The utility-backed initiatives took a much different approach to qualifying for the ballot. The two proposals, written by state Sens. Debbie Lesko and Don Shooter, both Republicans, in coordination with the dominant electric utilities, were presented to the state Senate.

They were brought forward as House Continuing Resolutions (HCRs), which are bills already passed by the House but not acted on by the Senate.

Republican Senator Don Shooter’s Solar Consumer Protection Act (HCR 2041) would have redefined the entities regulated by the ACC to include those “engaged in leasing or otherwise financing, directly or indirectly” any technology that generates or stores electricity for end users. That would include solar and battery vendors like SolarCity.

Republican Senator Debbie Lesko’s Solar For All Act (HCR 2039) would have reaffirmed the authority of the ACC over rates and interconnection rules and instructed it to set rates “based on actual costs” that could include fixed charges.

Both HCRs won final Senate committee approval last Thursday, meaning they were a procedural vote away from going directly to the November ballot without the need to secure any petition signatures.

Solar’s strategy: Straight to the voters

Unlike the utility-backed initiatives, Yes on AZ Solar had inadequate legislative support to work through lawmakers, making the petition signatures its only option for the ballot proposal.

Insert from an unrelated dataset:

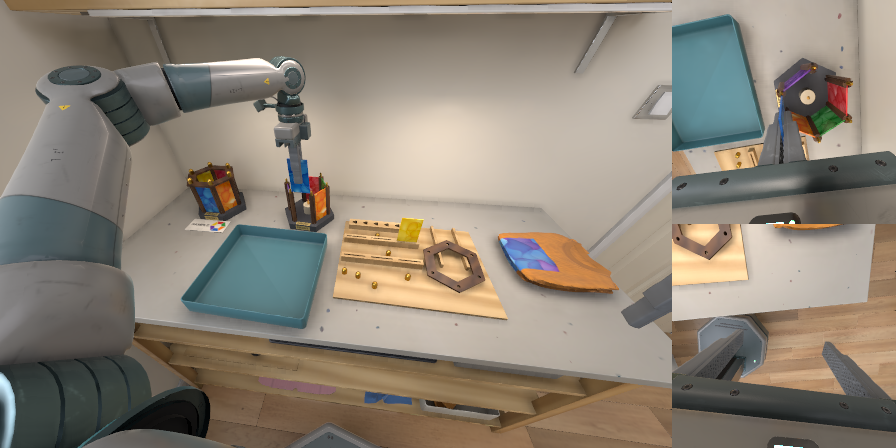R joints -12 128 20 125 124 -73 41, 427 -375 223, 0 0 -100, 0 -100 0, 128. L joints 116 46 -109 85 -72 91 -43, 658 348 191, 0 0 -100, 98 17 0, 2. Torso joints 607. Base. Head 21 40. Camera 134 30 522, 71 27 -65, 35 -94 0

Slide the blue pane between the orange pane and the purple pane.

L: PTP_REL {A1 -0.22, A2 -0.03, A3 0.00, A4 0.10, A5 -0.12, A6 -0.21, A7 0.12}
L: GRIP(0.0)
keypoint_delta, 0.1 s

In most states, governor-appointed regulators have the authority of the executive branch and are subject to directives from the legislative branch. In Arizona and a few other states, commissioners are popularly elected and have constitutionally independent authority.

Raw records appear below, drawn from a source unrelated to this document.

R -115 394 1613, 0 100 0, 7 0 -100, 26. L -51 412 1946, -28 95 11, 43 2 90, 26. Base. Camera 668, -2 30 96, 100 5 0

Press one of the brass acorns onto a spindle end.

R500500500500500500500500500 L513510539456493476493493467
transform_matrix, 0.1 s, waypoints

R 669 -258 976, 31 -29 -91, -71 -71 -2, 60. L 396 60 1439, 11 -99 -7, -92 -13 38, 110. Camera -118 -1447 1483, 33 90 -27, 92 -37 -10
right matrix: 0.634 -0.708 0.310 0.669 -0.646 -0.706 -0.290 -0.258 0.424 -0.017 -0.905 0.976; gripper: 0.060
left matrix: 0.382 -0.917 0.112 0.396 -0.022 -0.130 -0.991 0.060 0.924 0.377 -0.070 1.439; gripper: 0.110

“The commission is not bound by laws and statutes. Only the constitution determines what it can and cannot do,” said Court Rich, a board member of the Arizona Solar Energy Industries Association (AriSEIA). “Because the corporation commission is created and governed by the constitution, an amendment is the only way to influence the process.”

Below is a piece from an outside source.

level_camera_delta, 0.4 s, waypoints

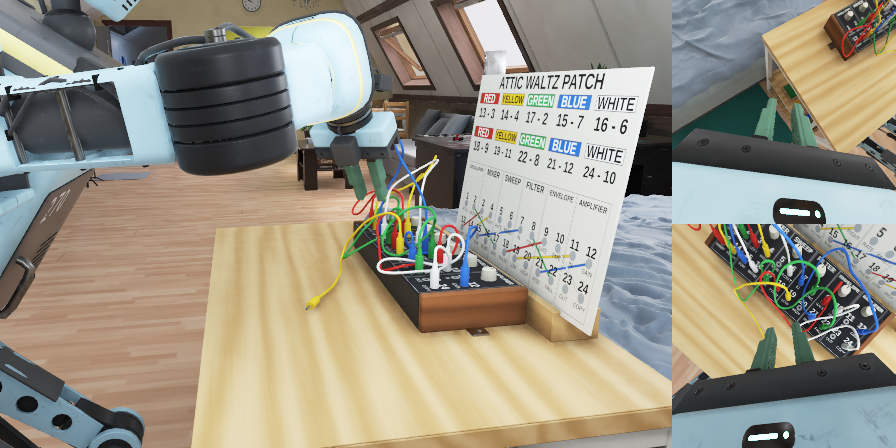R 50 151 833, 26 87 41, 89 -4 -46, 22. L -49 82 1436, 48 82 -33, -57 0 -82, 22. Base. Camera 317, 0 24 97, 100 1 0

The Arizona Solar Energy Freedom Act asked voters to endorse constitutional language asserting that the full retail rate NEM incentive gives customers “the freedom to choose solar energy without being charged unfairly or discriminated against,” and that it is “only fair” that utilities pay net metering customers the same price for electricity sent to the grid as they are charged for consuming grid electricity.

The initiative also put forward language saying retail rate NEM has made the solar business one of Arizona’s “fastest growing industries,” that “anti-solar policies threaten these jobs,” and that solar energy cuts pollution “from outdated fossil fuels such as coal” and “lowers the rates of heart disease, asthma, respiratory disease, and even cancer, especially in children.” Ending retail rate NEM, the proposal said, “would increase electricity costs for all customers.”

The Act’s legalistic language guaranteed utility customers “the benefit of full retail net metering by requiring electric utilities regulated by the Arizona Corporation Commission to interconnect with customers that generate electricity with solar power.”

It further codified that “customers that deliver excess solar power back to the electric utility must be credited for that power at the same retail price the electric utility charges those customers.”

It required utilities to interconnect solar installations within 45 days or show why they could not.

The measure prevented “discrimination against solar customers by prohibiting discriminatory rates, excessive fixed charges, new demand charges or other unfair terms of service that undermine the benefits of full retail net metering.”

Finally, the Yes on AZ Solar Act contained several provisions designed to ensure that customers “are treated fairly.”

The ACC “shall not permit increases in the amount of any fixed charge to residential customers,” it stated.

To guard against changes made in general rate cases before the November election, any demand charge imposed on customers without their approval after January 1, 2016, would be disallowed by the proposal.

Further, “any new, or increases to existing charges, rates, or billing elements of any kind must only be calculated and billed through a volumetric charge based solely on the number of kilowatt-hours the customer takes from the utility during the billing period.”